これによって、年間で50兆円近い税収を得る事できるので、消費税や所得税は廃止できると言います。

●ハイパーインフレは来ない?

お金を刷る=ハイパーインフレ。これはテレビの影響でしょうが、日本通貨の場合、ハイパーインフレは起こらないと著者は言います。簡単にい言えば、ハイパーインフレは通貨の刷りすぎが原因。第二次大戦後の日本やドイツでもそう。なので、ある程度で刷るのをやめればいいい。

●日本の税金制度が悪い?

日本の財政が悪い理由は確かに少子化や不景気が原因という一因は否めませんが、実は他の先進国と比べて税金の取り方が悪いわけです。例えば、アメリカの税収は日本の7倍近くある。

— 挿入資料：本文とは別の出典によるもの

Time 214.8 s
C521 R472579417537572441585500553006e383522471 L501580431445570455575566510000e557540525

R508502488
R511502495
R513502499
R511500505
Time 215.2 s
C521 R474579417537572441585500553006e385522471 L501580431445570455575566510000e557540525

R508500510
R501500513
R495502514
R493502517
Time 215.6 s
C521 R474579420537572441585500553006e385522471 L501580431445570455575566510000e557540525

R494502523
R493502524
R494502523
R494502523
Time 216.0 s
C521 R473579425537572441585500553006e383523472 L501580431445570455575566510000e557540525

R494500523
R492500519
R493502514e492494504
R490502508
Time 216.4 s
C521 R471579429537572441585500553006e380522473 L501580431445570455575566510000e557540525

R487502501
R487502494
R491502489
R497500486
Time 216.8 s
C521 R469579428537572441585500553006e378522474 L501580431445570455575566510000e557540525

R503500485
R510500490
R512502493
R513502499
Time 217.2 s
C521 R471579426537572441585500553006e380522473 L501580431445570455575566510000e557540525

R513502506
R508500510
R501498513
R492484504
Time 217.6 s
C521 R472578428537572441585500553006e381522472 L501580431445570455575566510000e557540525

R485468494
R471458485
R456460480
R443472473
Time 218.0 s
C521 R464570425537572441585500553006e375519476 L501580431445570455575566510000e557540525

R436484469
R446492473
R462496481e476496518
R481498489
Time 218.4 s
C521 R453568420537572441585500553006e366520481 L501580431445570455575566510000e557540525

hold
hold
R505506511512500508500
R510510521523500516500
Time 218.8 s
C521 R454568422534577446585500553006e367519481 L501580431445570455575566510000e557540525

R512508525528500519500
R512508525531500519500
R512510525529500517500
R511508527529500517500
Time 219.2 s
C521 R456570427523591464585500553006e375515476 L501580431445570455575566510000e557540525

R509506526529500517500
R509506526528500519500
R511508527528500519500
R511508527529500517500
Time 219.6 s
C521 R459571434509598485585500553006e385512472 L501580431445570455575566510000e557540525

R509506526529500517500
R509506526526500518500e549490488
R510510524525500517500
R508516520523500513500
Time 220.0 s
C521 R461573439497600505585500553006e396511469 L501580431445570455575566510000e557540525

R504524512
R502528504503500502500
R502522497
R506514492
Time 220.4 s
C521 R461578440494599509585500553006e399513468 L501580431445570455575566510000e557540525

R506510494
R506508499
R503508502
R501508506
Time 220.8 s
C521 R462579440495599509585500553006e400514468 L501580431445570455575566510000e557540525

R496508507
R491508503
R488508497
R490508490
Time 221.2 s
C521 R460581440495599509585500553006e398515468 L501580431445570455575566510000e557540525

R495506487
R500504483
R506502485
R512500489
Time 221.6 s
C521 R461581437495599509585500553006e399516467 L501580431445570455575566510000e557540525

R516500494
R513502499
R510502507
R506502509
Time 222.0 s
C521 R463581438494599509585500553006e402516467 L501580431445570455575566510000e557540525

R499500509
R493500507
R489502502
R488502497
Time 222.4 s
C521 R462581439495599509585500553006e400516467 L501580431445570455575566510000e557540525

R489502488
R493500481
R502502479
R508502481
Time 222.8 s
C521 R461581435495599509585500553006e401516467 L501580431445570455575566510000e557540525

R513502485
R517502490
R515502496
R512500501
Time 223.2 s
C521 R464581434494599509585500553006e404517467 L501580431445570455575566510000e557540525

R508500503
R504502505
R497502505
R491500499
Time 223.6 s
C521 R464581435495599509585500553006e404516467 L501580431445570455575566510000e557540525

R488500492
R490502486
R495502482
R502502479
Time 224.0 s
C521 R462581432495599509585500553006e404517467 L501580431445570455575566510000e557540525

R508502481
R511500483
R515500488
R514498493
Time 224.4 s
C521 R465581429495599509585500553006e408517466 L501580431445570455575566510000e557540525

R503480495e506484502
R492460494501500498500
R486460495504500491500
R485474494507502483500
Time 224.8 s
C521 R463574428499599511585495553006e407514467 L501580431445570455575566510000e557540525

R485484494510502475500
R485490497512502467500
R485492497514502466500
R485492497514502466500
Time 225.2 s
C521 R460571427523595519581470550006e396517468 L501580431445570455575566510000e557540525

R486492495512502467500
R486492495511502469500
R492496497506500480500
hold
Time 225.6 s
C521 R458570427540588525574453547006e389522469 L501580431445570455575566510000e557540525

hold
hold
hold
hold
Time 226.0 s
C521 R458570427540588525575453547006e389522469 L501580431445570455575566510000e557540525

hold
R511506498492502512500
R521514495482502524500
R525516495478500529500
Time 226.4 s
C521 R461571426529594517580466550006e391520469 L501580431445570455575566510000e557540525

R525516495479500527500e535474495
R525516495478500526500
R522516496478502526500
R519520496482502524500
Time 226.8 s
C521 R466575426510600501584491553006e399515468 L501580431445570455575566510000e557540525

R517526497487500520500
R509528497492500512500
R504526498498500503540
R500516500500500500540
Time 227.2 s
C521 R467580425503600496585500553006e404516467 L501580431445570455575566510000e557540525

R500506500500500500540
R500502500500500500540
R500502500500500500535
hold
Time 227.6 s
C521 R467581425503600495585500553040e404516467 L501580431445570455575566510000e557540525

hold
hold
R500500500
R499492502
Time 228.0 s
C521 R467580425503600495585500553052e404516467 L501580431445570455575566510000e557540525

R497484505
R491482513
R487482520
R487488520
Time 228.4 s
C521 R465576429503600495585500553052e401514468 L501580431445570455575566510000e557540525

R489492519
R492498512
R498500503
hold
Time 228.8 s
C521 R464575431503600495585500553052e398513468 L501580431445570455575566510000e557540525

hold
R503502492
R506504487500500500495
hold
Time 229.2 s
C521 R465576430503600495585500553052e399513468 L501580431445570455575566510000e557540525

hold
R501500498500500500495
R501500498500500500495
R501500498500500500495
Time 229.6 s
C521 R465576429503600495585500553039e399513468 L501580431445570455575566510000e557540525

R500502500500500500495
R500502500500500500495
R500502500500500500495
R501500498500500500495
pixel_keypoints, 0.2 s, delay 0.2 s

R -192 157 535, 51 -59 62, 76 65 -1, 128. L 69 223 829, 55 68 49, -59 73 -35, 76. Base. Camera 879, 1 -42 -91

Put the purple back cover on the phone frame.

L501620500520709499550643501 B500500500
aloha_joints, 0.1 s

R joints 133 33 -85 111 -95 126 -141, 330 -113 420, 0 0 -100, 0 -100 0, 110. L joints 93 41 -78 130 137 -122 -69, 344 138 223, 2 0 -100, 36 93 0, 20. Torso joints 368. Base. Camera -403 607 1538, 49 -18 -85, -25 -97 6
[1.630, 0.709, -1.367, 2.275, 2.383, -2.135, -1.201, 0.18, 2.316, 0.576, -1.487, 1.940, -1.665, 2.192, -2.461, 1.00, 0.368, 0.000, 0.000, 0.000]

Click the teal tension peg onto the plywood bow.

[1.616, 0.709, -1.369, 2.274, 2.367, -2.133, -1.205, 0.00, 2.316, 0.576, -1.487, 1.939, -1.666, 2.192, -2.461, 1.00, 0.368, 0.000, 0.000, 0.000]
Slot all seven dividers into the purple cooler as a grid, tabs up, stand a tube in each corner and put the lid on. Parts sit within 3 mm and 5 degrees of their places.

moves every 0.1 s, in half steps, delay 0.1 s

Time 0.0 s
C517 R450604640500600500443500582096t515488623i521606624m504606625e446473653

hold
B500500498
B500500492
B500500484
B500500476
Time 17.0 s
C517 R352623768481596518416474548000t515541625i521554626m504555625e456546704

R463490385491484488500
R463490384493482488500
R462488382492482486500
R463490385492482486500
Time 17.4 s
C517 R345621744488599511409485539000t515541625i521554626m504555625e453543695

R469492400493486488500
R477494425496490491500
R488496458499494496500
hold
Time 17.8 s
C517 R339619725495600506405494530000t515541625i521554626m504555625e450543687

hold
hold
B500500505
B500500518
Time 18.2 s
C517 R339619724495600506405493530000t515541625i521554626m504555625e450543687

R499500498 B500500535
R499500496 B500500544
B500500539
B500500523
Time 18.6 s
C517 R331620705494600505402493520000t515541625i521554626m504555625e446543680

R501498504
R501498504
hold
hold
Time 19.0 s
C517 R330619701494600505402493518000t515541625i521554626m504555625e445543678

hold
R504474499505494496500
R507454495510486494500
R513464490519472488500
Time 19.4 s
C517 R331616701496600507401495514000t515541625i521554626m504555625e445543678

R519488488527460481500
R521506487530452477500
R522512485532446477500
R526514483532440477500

日本の税金はつまりは、高額所得者に有利に出来ているわけです。例えば、所得税の税率は年々下がっているし、ソフトバンクが0.000?%しか税金を払ってないという本も出てますが、税金を殆ど払っていない。消費税に関しても同じで、高額所得者ほど税率が低くなるようになっているわけです。ボクは別に高額所得者から税金をむしりとれ!とは思いませんが、国民がまぁ納得できる範囲で税金を収める必要はあると思います。

消費税がそもそも税金として非効率だという事は事実だと思います。

●内容はともかくエンターテイメント。

まぁ賛否があるでしょうが、発想が面白いですよね。実は、国家通貨というのは世界的にも議論されているそうで、でもどの国も実現していない制度。やっぱり世に何かを問うなら無難な内容より「うわわっっこんな発想なかったわ」という方が面白いわけです。だから、大前研一さんの本が売れているわけでしょ?真面目な大前研一なんて誰が読むの、、。新しい発想を手に入れるには面白い本です。